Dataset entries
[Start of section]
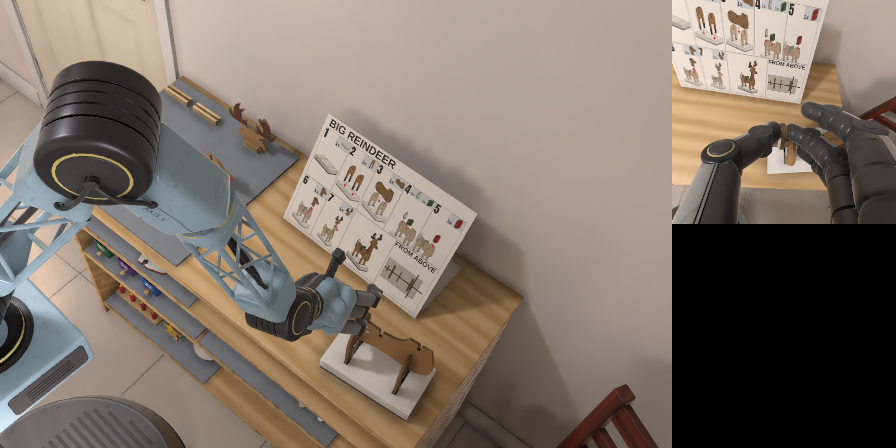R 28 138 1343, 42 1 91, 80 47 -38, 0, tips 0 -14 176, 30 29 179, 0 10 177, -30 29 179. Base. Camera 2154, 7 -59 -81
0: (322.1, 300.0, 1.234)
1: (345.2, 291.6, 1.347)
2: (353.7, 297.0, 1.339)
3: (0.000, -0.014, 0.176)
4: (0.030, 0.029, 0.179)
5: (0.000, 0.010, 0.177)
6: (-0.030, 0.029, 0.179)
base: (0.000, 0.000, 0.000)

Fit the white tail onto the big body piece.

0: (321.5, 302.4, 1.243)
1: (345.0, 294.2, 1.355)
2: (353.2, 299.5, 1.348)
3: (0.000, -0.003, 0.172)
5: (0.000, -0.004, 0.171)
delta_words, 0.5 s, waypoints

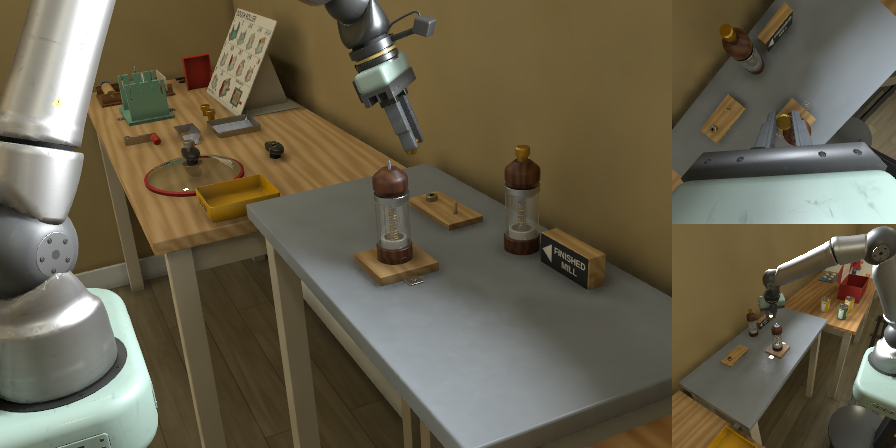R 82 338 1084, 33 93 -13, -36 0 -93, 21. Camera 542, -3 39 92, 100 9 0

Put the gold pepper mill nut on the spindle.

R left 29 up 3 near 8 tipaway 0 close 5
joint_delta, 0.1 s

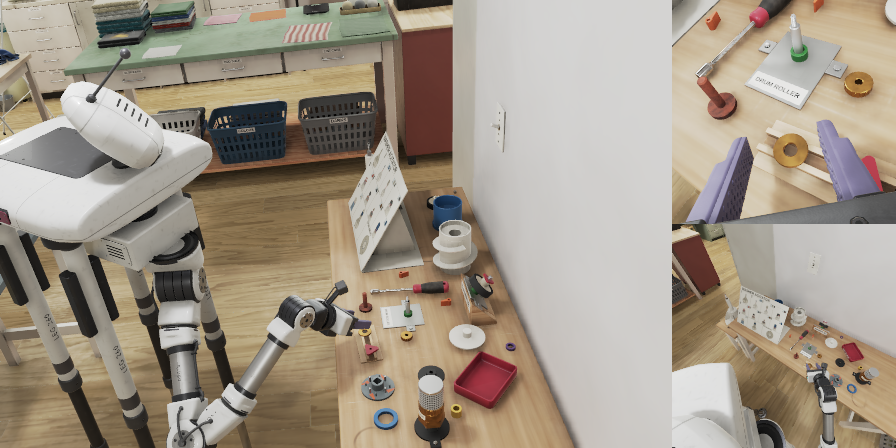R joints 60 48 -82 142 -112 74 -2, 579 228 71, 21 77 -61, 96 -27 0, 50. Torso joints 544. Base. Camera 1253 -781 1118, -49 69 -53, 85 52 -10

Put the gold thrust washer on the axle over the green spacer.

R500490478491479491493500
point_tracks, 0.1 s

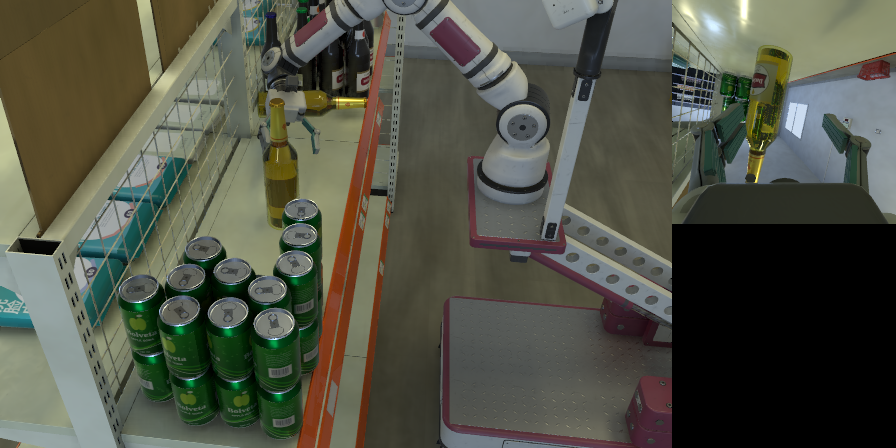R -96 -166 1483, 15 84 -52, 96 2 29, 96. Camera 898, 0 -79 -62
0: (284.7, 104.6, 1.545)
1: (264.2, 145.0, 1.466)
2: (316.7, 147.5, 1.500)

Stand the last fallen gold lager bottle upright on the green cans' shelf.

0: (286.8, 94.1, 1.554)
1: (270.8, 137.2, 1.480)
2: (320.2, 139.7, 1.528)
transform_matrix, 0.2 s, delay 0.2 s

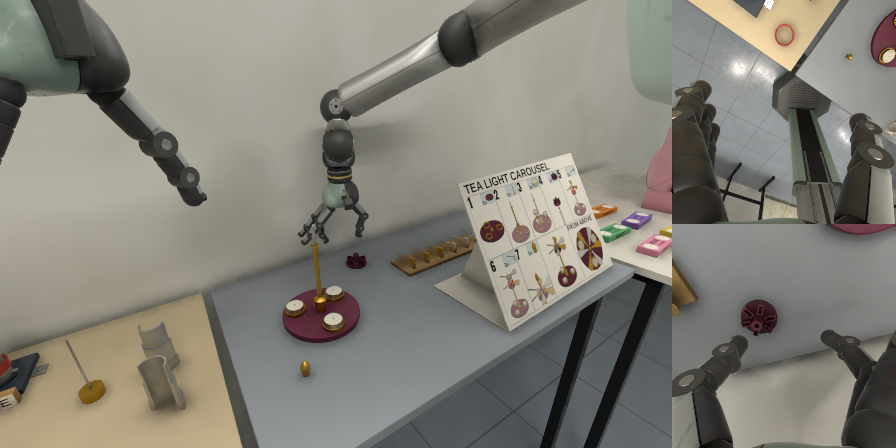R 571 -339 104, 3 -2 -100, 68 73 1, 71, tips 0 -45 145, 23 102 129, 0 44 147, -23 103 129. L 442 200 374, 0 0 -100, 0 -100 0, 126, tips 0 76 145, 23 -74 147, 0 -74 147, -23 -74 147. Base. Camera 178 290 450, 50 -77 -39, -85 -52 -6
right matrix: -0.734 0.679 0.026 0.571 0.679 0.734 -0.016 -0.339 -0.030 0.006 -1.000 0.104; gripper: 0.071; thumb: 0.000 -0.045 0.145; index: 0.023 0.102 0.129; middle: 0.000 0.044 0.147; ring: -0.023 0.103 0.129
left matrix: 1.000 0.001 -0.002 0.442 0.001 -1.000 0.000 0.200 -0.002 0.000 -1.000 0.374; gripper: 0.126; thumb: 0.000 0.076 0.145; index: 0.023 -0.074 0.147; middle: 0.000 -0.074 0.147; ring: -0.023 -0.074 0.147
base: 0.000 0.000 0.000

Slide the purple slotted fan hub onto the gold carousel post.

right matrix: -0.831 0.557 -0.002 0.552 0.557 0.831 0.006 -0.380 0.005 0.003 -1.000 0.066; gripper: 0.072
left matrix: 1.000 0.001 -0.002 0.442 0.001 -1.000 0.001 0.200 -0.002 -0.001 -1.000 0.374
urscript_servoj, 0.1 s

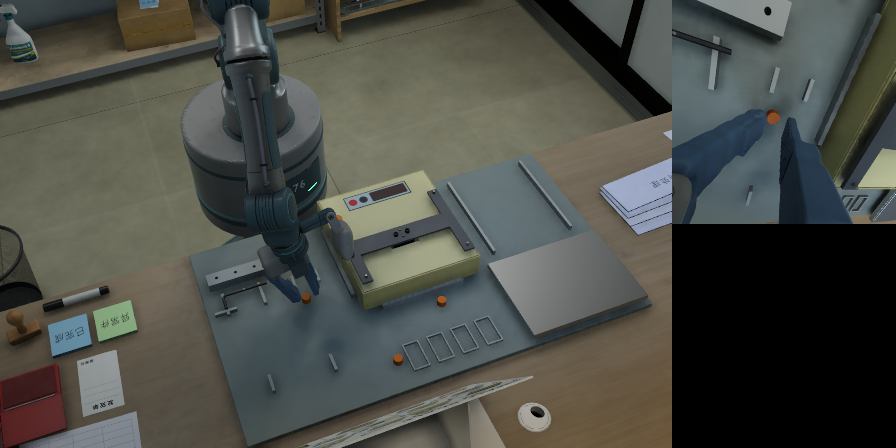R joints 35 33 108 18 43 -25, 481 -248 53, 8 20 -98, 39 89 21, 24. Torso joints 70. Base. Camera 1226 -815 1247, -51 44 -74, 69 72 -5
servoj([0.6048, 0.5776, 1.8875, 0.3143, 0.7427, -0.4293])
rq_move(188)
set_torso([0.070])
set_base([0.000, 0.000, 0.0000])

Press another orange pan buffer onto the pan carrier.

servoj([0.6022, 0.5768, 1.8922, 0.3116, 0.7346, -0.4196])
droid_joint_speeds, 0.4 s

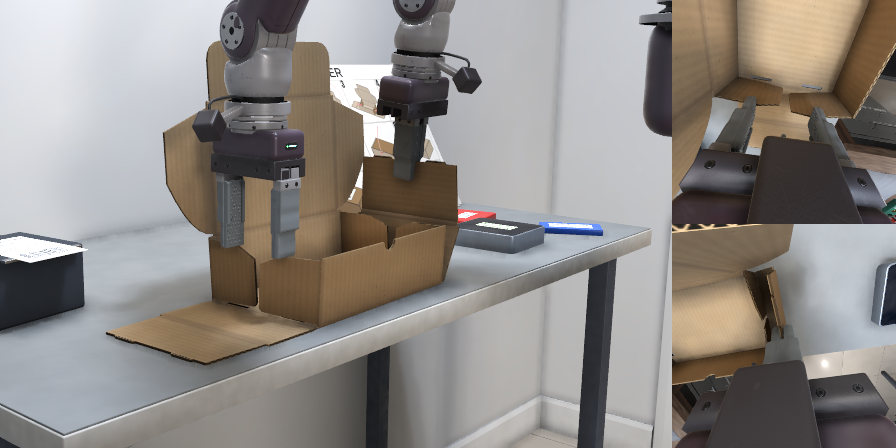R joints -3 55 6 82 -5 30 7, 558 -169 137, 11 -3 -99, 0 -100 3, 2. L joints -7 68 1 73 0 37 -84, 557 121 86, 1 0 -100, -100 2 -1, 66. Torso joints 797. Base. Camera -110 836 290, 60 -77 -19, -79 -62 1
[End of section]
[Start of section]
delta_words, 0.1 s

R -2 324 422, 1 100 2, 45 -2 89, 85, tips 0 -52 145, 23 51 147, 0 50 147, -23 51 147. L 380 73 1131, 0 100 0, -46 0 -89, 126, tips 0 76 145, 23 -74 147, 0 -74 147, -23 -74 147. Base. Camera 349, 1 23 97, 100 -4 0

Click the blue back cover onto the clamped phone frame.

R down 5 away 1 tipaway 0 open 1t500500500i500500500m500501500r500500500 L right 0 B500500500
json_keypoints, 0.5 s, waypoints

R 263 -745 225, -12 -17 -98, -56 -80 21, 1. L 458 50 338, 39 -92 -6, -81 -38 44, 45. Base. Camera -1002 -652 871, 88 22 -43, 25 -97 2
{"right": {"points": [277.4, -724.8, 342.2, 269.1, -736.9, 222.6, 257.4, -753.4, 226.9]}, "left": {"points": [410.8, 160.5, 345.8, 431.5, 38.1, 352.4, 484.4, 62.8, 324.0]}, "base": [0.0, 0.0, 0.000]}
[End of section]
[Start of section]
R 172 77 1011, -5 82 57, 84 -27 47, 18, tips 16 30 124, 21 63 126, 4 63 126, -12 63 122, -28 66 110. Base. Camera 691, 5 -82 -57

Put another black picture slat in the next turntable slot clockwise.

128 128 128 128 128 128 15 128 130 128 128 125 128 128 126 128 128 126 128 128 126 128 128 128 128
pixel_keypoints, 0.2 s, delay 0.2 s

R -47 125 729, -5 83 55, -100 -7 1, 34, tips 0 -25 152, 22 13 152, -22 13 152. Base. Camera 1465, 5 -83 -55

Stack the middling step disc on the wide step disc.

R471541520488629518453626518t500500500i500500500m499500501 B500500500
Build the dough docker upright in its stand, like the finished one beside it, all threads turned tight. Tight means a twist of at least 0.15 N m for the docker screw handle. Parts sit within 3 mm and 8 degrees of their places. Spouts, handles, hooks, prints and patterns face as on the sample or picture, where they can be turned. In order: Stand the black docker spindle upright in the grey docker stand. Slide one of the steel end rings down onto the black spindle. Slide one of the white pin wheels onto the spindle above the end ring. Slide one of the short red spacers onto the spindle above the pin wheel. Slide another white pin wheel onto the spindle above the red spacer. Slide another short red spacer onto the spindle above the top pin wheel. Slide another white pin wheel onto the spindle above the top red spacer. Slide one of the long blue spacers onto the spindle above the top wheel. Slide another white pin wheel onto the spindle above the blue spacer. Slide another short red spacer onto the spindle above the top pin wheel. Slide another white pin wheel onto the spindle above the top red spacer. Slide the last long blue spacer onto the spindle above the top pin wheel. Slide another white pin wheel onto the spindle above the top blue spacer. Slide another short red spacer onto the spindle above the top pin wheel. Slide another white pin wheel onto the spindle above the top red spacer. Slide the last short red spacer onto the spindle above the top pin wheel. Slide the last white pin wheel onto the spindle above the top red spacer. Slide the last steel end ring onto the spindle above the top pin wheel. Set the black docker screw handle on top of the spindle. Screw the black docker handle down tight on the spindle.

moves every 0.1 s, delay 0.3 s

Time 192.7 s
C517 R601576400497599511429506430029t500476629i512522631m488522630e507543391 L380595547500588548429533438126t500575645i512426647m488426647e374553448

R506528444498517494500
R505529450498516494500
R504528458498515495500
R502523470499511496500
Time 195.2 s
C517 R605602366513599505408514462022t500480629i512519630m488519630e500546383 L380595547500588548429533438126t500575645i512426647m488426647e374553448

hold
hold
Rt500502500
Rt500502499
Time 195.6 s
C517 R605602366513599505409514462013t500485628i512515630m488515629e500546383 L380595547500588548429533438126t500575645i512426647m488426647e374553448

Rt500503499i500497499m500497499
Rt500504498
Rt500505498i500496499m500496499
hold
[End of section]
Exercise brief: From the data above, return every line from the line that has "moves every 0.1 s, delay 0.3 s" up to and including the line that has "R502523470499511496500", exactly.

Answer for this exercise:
moves every 0.1 s, delay 0.3 s

Time 192.7 s
C517 R601576400497599511429506430029t500476629i512522631m488522630e507543391 L380595547500588548429533438126t500575645i512426647m488426647e374553448

R506528444498517494500
R505529450498516494500
R504528458498515495500
R502523470499511496500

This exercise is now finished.